Here are the biggest takeaways.

Discovery has changed – and patients are in control

Yext’s Chief Data Officer, Christian Ward, opened with a breakdown of how AI is reshaping visibility – and what that means for healthcare organizations.

He emphasized:

  • Search isn’t happening on one platform anymore — it’s everywhere
  • Visibility isn’t just about keywords; it’s about context

And the stories being told about your brand are often written by others.

So what fuels AI answers?

A mix of:

  • Objective content or ‘hard data’ - including but not limited to provider names, addresses, hours, services offered, schema markup, and FAQs
  • Subjective content, including but not limited to reviews, sentiment, local relevance, and even YouTube transcripts

Ward also reminded marketers that personalization also plays a role: AI tools factor in patient’s search history and known preferences when deciding which answers to surface.

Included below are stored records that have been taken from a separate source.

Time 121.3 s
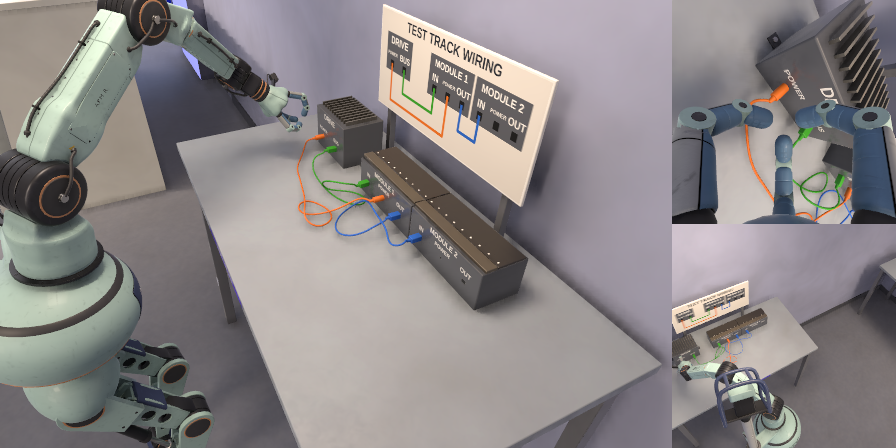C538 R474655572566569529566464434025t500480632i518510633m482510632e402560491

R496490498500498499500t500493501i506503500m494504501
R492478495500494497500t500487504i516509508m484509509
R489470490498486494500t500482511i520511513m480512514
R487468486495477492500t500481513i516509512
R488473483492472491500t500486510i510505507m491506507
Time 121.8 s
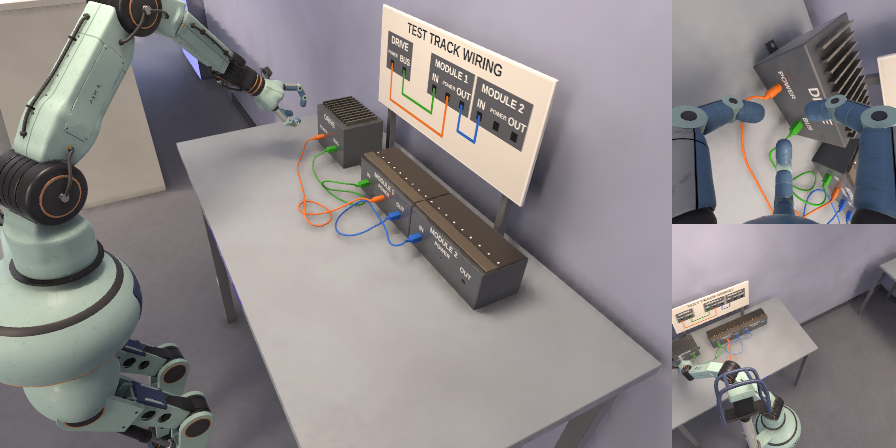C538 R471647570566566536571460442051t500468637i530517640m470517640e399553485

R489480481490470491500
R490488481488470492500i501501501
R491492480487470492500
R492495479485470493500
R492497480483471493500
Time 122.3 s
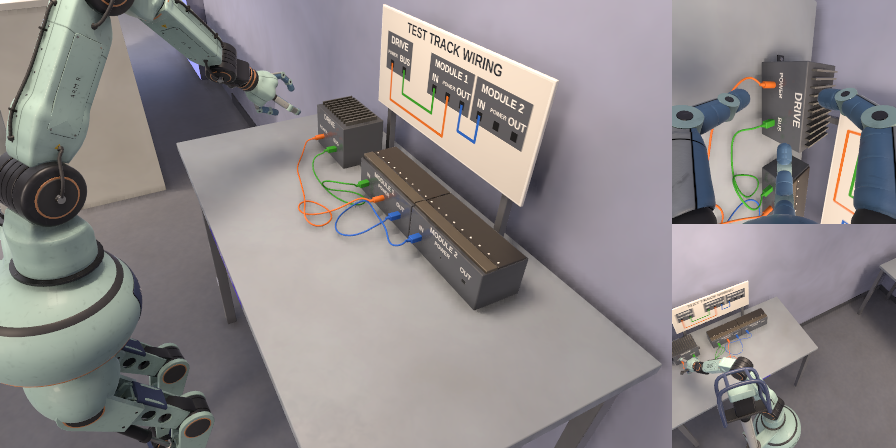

How does this impact your strategy?

Showing up today requires more than great content. To optimize brand visibility, Ward said, “Focus content on very specific areas and get it out everywhere consistently so AI builds confidence in you. That’s how it decides who to trust.”

Healthcare execs are focused on accuracy, patient education, and alignment

In our executive panel, healthcare leaders shared practical, honest insights about what it really takes to lead through change. From operational trade-offs to the realities of patient access, the conversation reflected what many in the room already knew: there’s no time to wait.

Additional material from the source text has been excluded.